Il CdS di Salvini smentito dal giudice, positivo alla cannabis ma lucido: ha riavuto la patente

Un ricorso vinto ad Asti riapre il confronto sulla riforma Salvini: anche senza alterazione psicofisica, la positività alla cannabis basta per perdere la patente, almeno sulla carta

Pubblicato: 19 Giugno 2025 08:00

Francesca Secci

Giornalista

Giornalista pubblicista con esperienza in redazioni rilevanti, è specializzata in economia, finanza e geopolitica.

Un motociclista di Asti, parte lesa in un incidente stradale, ha riavuto la patente dopo essere risultato positivo alla cannabis. Questo dettaglio basta a scardinare l’impianto della riforma Salvini.

Con la nuova versione dell’articolo 187 del Codice della Strada, la positività a un test antidroga vale più dello stato psico-fisico del conducente. Ma il caso astigiano ha aperto una crepa nel muro della cosiddetta tolleranza zero: un giudice ha restituito la patente al motociclista, in attesa di capire se questa legge sia compatibile con la Costituzione.

Nuovo Codice della Strada: il ritiro della patente per la sola positività alla cannabis

L’incidente è avvenuto circa un mese e mezzo fa nella provincia di Asti e ha visto protagonista un motociclista dichiarato parte lesa nello scontro. Soccorso in ospedale, l’uomo è stato sottoposto ai test di rito, dai quali è emersa la positività ai cannabinoidi nel sangue.

In base al nuovo Codice della Strada, entrato in vigore a inizio 2025 e voluto tantissimo dal ministro dei Trasporti Matteo Salvini, la sola presenza di sostanze stupefacenti nell’organismo è sufficiente per far scattare la revoca immediata della patente, indipendentemente dallo stato di alterazione. Di conseguenza, al motociclista è stata inizialmente ritirata la patente.

Ma, il quadro clinico tracciato dai medici raccontava una storia diversa: nonostante la positività, il paziente risultava perfettamente lucido e non in stato di alterazione da droghe o alcol al momento del sinistro. Lo stesso motociclista ha ammesso di aver consumato cannabis alcuni giorni prima dell’incidente, dunque ben lontano dalla guida.

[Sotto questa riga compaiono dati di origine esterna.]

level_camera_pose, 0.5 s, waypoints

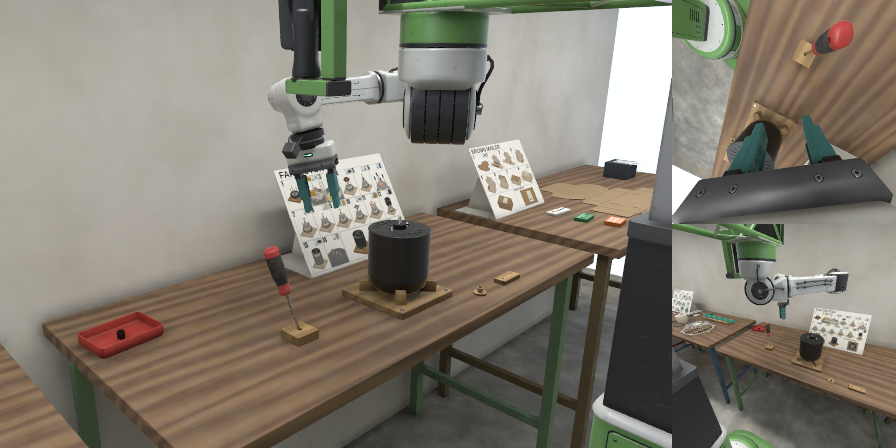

Forte di questo riscontro medico, il suo legale ha deciso di impugnare il provvedimento prefettizio di sospensione, sostenendo che la sanzione fosse ingiusta in mancanza di qualsiasi effettiva compromissione psicofisica alla guida. Il giudice di pace di Asti gli ha dato ragione, disponendo la restituzione (provvisoria) della patente proprio in virtù dell’accertato stato di lucidità al momento dei fatti.

Cannabis e guida: la riforma Salvini in discussione dopo il caso di Asti

La vicenda astigiana affonda le radici in una delle più controverse strette normative volute dal governo Meloni. Col cosiddetto “decreto Salvini”, è stato riscritto da capo il trattamento della guida dopo l’assunzione di sostanze stupefacenti. Sparisce ogni riferimento all’alterazione psicofisica: oggi basta risultare positivi a un test tossicologico per finire dritti nel registro dei cattivi, anche se si è sobri.

Le sanzioni previste sono severe: oltre alla sospensione o revoca della patente (fino a 1-2 anni di sospensione già alla prima violazione), il reato di guida dopo assunzione di droghe comporta l’arresto da 6 mesi a 1 anno e un’ammenda da 1.500 a 6.000 euro, importi che raddoppiano in caso di incidente.

La ratio dichiarata della norma è quella di semplificare le procedure sanzionatorie e lanciare un messaggio di durezza verso ogni forma di droga al volante. Come sintetizzò lo stesso ministro Salvini, “lucido sì o lucido no, io ti ritiro la patente”.